On March 18, 2025, the jury found Monk guilty of all 13 criminal charges, including four counts of first degree murder.

During the sentencing phase, the defence sought to seek mercy for Monk and implored the jury to sentence Monk to life without parole, on account of Monk's troubled childhood, caused by his mother's neglect and that his early exposure to abuse caused long-lasting psychological issues to him while growing up.

On March 27, 2025, 38-year-old Jonathan Monk was sentenced to death by Judge Jeffery B. Foster upon the jury's unanimous recommendation for capital punishment. Apart from the four death sentences, Monk also received 60 to 81 years in prison for attempted first degree murder, felony burning a public building, felony attempted escape, and felony riot. Monk was transferred into the Federal Bureau of Prisons system and was held at USP Lee briefly before joining Brady and Buckman at ADX Florence on December 23, 2025.

===Frazier===
On September 29, 2025, Seth Frazier, then 41 years old, pleaded guilty to four counts of first degree murder, one count of attempted first degree murder, six counts of assault with a deadly weapon with the intent to kill inflicting serious injury, and one count each of burning a public building, inciting riot, attempting escape and assault with a deadly weapon.
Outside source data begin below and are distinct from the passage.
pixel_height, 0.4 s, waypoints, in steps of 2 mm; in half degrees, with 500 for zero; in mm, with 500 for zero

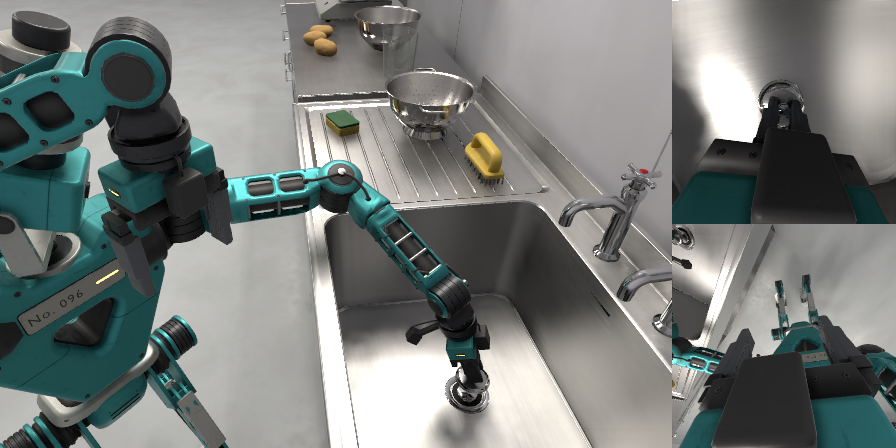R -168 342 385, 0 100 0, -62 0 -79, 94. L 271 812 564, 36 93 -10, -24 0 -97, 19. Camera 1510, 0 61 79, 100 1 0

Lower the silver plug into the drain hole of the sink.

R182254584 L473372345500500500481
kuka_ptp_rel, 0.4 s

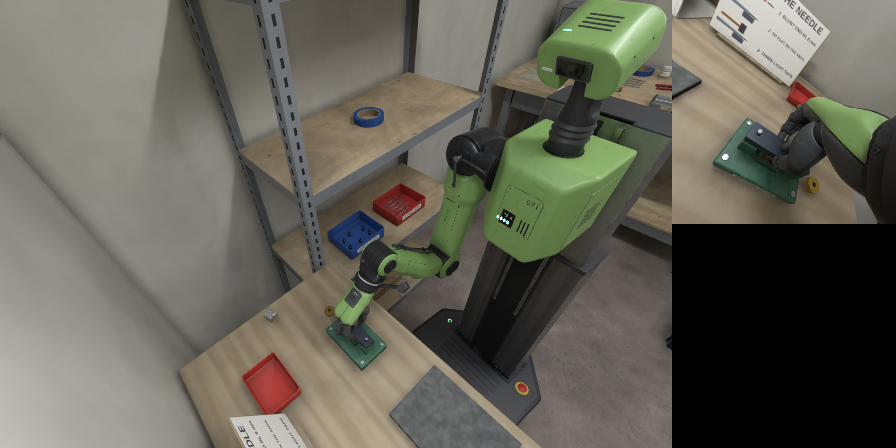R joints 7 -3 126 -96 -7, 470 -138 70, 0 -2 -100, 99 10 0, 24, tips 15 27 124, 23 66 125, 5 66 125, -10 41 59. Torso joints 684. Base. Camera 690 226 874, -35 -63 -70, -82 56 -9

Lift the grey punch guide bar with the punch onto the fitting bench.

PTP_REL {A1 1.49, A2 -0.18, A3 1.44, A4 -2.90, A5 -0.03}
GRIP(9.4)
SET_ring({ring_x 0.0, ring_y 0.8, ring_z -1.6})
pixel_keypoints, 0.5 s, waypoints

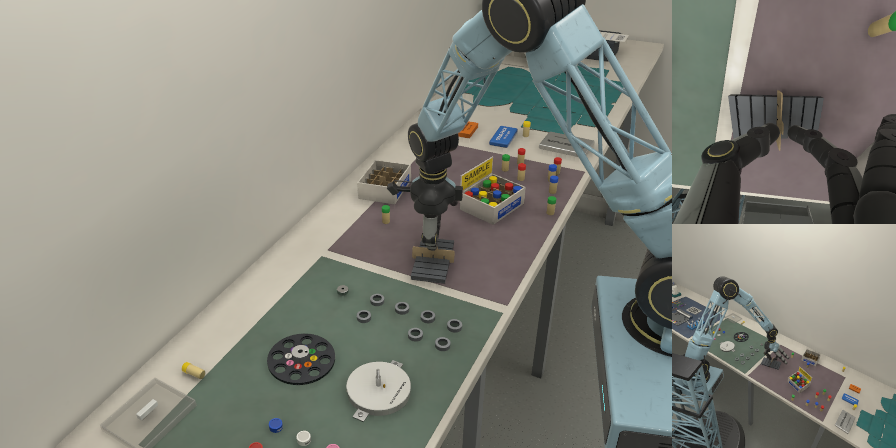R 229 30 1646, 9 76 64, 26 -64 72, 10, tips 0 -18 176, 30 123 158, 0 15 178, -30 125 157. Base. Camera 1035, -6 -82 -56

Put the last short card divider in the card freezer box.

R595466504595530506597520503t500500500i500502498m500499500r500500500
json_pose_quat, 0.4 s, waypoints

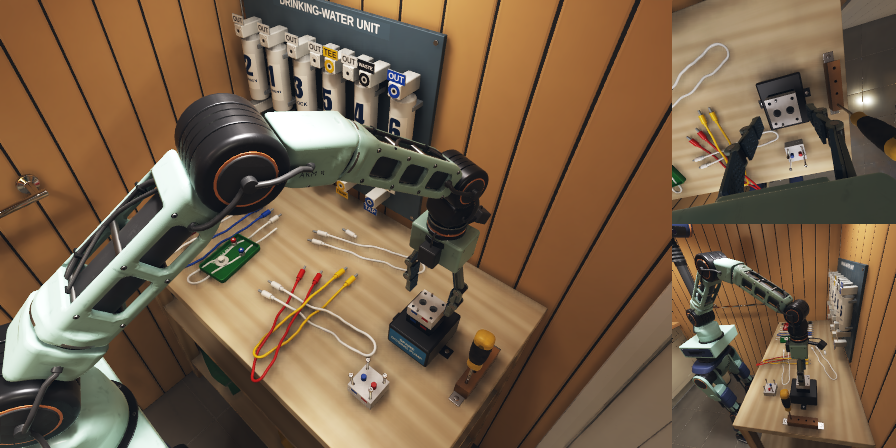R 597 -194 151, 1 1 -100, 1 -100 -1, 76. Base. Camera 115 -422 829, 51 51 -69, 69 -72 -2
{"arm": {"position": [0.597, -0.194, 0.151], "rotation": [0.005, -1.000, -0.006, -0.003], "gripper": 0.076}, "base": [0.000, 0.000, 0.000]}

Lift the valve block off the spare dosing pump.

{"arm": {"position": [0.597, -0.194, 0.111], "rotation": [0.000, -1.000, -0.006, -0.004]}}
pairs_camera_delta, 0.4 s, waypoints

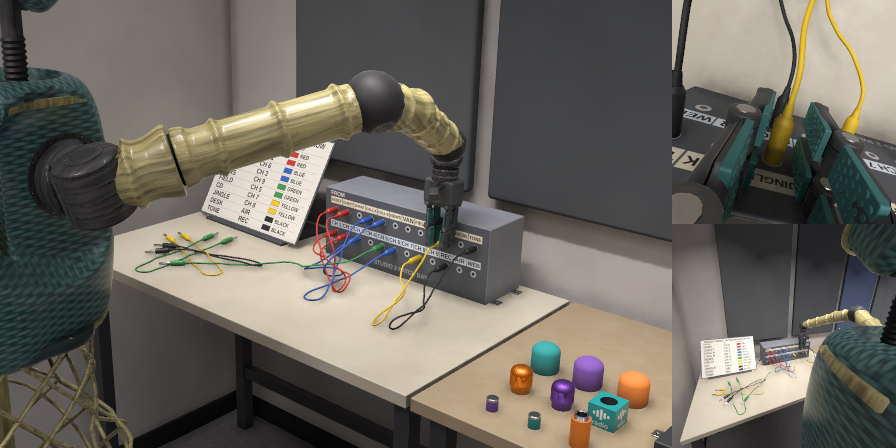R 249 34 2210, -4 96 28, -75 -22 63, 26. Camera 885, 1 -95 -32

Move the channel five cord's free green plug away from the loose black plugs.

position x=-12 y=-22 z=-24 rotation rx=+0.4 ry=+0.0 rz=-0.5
As a result of his plea of guilt, Frazier was spared the death sentence and instead sentenced to four consecutive life sentences without parole for all four murder charges, plus 93 to 116 years for all the lesser offences he admitted to. Similarly to his co-defendants, Frazier was transferred into the federal prison system and is currently at USP Terre Haute.

==Aftermath==
In the aftermath of the incident, security protocols at the facility were strengthened, including tighter restrictions on tool access. The North Carolina prison system also improved safety by equipping guards with body armor and providing supervisors with tasers. On October 12, 2022—the fifth anniversary of the failed escape—staff at Pasquotank held a moment of silence and released balloons in remembrance.